Spazio Chiaramonte: lettera aperta a Mario Incudine

Spazio Chiaramonte: lettera aperta a Mario Incudine

Gennaio 7, 2019 0 Di Irene Savasta

Riceviamo e volentieri pubblichiamo una lettera inviataci dall’associazione “Spazio Chiaramonte”. Buona lettura.

“Gent.mo Mario Incudine,
come concittadini e come componenti della nostra Associazione non possiamo che essere onorati di poter annoverare tra noi chiaramontani un nome prestigioso come il suo.
Abbiamo già avuto modo di apprezzare l’entusiasmo, la professionalità, il significativo contributo da lei apportato nel creare una nuova realtà culturale a Chiaramonte, una città che, insieme alle sue tradizioni, mantiene sempre vivo il senso di comunità, un valore, questo, che come associazione ci proponiamo di preservare e di esercitare in tutti gli ambiti del vivere sociale, attraverso la riflessione su temi determinanti per la nostra città.

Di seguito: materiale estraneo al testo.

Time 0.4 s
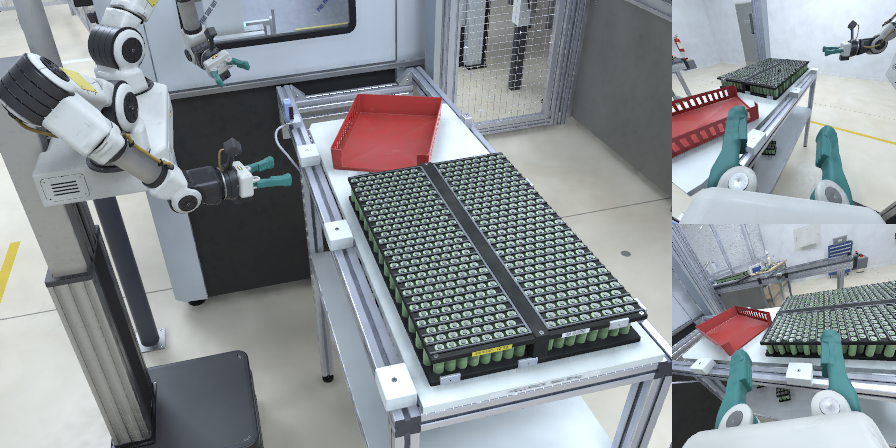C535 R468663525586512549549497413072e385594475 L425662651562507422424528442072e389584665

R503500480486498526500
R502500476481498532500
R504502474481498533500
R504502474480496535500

E così, come nostro concittadino, certi della sua disponibilità al confronto, abbiamo ritenuto opportuno indirizzarle questa lettera per condividere senza alcun intento polemico alcune considerazioni sulla realizzazione del Teatro Comunale, un evento che ha dato lustro alla nostra città ma che presenta dei retroscena non meno importanti e che vanno resi noti per questioni di trasparenza e nell’interesse dei cittadini.
Il teatro, come lei ben sa, è stato inaugurato in tempi brevissimi, quasi come sorto dal nulla, ma quello che è certo è che i 160.000 euro spesi per la trasformazione della Sala pluriuso Sciascia in Teatro Comunale, non sono frutto di virtuosismi amministrativi, come qualcuno vorrebbe far credere, ma sono stati prelevati dai 465.000 euro che TERNA, a seguito di accordi presi nel 2011 con il Comune e la Regione, dovrà versare al Comune di Chiaramonte Gulfi per la realizzazione dell’elettrodotto “Chiaramonte Gulfi –Ciminna”.

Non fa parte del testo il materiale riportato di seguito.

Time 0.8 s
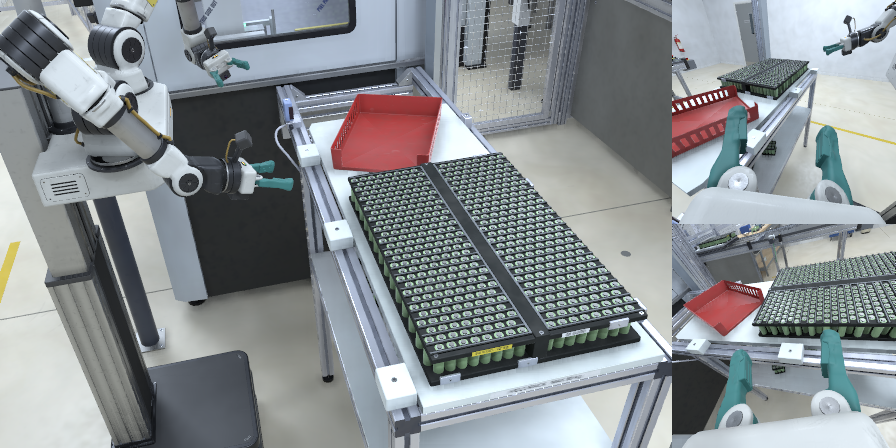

La storia di questa opera, la cui realizzazione è stata molto discussa, risale agli anni Novanta, quando a Chiaramonte, con il consenso dell’amministrazione del tempo, venne fatta installare una grande sottostazione di AT (alta tensione) in c.da Dicchiara lungo la SS 514 CT-RG. Tale sottostazione ha modificato profondamente l’aspetto della contrada, ha comportato l’estirpazione di ulivi , la svalutazione di fondi agrari e ha anche suscitato e continua a suscitare preoccupazioni e dubbi circa eventuali danni alla salute a causa dell’elettrosmog.

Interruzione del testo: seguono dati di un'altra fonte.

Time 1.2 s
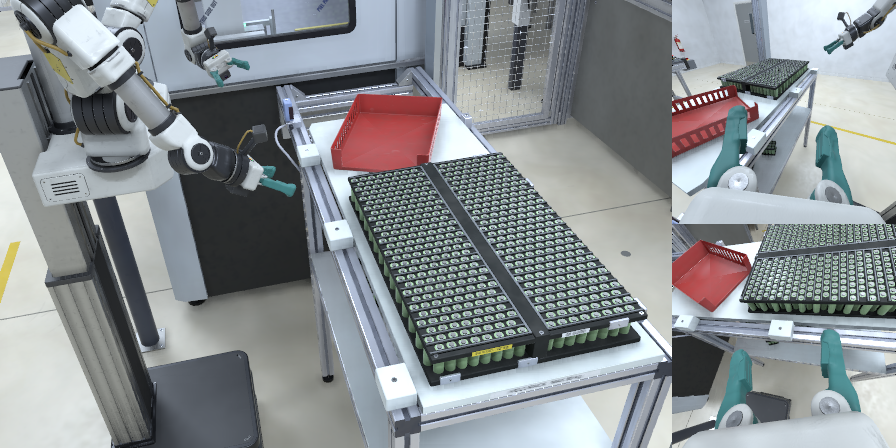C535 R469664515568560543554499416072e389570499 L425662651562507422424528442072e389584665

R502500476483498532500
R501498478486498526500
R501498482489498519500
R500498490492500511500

Nonostante ciò, divenuta ormai strategica e fondamentale per la gestione energetica regionale, questa sottostazione nei prossimi mesi sarà ampliata e diverrà parte fondamentale del nuovo elettrodotto a 380 kW “Chiaramonte Gulfi- Ciminna”. Proprio per questo TERNA corrisponderà al Comune di Chiaramonte Gulfi la somma di 465.000 euro da impiegare in opere di compensazione. La somma, è volta a compensare gli impatti territoriali residui legati alla realizzazione dell’opera per la parte ricadente nel territorio del nostro Comune attraverso la realizzazione di opere di riqualificazione urbanistica e ambientale del centro urbano e/o opere di riqualificazione della viabilità urbana ed extraurbana.
Proprio per questo, considerata l’origine e la destinazione di questi fondi, pur riconoscendo la valenza culturale del teatro comunale, ci chiediamo come la “sua creazione” possa compensare gli squilibri ambientali che le aziende e i residenti delle contrade interessate dalla centrale hanno sopportato e dovranno sopportare, e come dal nuovo teatro ci si possa sentire rassicurati circa gli effetti dell’elettrosmog sulla salute dei cittadini .
E’ giusto da un punto di vista etico e morale usare dei fondi destinati a compensazione e riduzione di evidenti effetti ambientali per realizzare opere di tutt’altro genere, sicuramente significative e importanti, ma che poco hanno a che vedere con l’interesse primario della collettività e della salute dei cittadini?
Come concittadino, come parte della nostra comunità, conoscendo il suo attaccamento per la nostra terra e la sua sensibilità di artista, abbiamo voluto renderla partecipe delle scelte politiche che si operano in questa città.
Ci auguriamo che essi possano suscitare in lei curiosità ed interesse e che a partire da un giudizio obiettivo sulla nostra città lei possa suggerire e apportare validi contributi per un futuro migliore”.